Según Rafael Ber, director de Argentine Research, para el que no tiene una cartera de bonos argentinos «es una buena oportunidad para comprar, debido a la baja de la paridad». Pero, al mismo tiempo, observó que «si ya tiene exposición en bonos argentinos y sufrió la baja, es mejor no agregar más».

Mucho más contundente es
Juan Nápoli, vicepresidente de Nápoli Sociedad de Bolsa: «Todos los aspectos están a favor y llevan a comprar bonos argentinos. Los retornos son excelentes; además, no creo que la Argentina vaya a entrar en default ni a devaluar. Los bonos argentinos en este momento son una gran inversión».

Un ejemplo que circuló entre algunos operadores de Bolsa demuestra hasta qué punto puede haber oportunidades en algunos bonos que cayeron hasta niveles insospechados. Este es el ejemplo siguiente:

• El Global 2017 cotiza a u$s 41,94, con un rendimiento para el inversor de 31,19%.

• Actualmente paga un cupón de 11,375% anual.

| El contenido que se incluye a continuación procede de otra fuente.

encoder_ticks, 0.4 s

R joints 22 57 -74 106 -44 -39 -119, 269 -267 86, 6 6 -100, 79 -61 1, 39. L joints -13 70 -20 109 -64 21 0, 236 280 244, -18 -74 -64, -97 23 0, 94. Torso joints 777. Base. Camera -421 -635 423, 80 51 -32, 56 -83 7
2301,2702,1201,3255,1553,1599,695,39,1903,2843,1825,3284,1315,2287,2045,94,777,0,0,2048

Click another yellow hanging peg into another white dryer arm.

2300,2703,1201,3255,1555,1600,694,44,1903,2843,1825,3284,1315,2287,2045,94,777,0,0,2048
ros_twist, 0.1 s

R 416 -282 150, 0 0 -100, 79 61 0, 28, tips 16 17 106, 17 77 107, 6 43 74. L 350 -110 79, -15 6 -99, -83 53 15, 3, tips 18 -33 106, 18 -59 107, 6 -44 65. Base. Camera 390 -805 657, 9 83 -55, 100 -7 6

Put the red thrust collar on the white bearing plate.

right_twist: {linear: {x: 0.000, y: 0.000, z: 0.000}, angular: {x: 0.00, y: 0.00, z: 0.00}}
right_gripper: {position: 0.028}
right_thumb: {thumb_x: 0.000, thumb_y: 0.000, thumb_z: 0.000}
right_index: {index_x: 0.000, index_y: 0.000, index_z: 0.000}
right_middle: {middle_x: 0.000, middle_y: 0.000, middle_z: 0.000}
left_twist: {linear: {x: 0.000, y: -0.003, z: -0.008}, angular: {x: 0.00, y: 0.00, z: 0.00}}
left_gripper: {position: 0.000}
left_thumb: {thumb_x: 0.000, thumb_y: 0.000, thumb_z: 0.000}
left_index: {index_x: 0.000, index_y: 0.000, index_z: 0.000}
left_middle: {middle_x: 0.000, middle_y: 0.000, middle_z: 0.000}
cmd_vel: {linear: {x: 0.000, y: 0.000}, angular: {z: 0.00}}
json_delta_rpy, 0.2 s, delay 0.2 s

Pero puede suponerse que el gobierno decide una reducción unilateral de intereses a 7% anual.

• A esto podría agregarse una reducción del capital (haircut) de 30%. Es decir que el título pagará u$s 70 por cada u$s 100 de valor nominal en 2017.

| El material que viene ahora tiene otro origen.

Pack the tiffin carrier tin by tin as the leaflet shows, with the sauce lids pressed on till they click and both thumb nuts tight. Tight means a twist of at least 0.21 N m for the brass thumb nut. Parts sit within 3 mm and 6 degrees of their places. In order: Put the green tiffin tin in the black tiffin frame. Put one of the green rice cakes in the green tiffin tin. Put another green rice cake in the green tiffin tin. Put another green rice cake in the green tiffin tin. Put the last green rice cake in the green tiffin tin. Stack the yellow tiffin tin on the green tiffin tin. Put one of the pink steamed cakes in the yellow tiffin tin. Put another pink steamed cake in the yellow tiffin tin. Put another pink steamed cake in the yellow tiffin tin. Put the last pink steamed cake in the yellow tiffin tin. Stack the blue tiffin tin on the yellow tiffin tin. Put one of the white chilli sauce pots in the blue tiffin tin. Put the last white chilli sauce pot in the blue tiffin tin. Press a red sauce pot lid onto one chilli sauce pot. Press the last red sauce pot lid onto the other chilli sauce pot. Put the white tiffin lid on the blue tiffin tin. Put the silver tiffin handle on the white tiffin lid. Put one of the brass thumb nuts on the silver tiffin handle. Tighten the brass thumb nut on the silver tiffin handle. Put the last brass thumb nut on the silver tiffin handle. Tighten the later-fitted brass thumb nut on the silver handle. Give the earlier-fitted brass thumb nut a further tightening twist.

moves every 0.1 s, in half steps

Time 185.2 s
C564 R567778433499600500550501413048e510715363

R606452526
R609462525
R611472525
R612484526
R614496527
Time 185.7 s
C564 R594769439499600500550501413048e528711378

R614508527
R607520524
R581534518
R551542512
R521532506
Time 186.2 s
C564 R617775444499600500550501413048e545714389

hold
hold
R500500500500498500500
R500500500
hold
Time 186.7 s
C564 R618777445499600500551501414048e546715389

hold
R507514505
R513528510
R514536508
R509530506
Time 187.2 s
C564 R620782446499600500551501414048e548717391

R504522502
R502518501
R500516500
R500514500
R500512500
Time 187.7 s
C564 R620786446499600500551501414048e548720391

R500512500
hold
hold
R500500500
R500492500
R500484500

• Para complicarla más, se supone que los cupones de intereses recién comienzan a ser pagados en tres años.

• Aun con todos estos supuestos, el «nuevo» Global 2017 continúa ofreciendo un rendimiento de 11% anual para el inversor que compra hoy.

• Posibilidad

Ningún país que entró en default se animó, por ahora, a cambios más drásticos en las condiciones de un título cuando volvió a pagar.

Por supuesto, siempre está latente la posibilidad de que el gobierno decida no pagar
«nunca más» el título, con lo cual se perdería todo lo invertido. Pero se trata de un escenario remoto, de acuerdo con la experiencia internacional.

En cuanto a los inversores que mantienen bonos en carte-ra y soportaron las pérdidas, los brokers coinciden en general en dos consejos: no vender y tampoco ingresar al canje en esta primera etapa. Al ser canjeados por préstamos, el pequeño inversor pierde toda liquidez y en caso de una urgencia le resultará muy complicado recuperar inclusive parte del capital involucrado.

Pero existen distintos puntos de vista. Fardi explicó que
«para títulos de mediano y largo plazo conviene entrar al canje. Porque, más tarde o más temprano, va a surgir un mercado secundario de préstamos garantizados».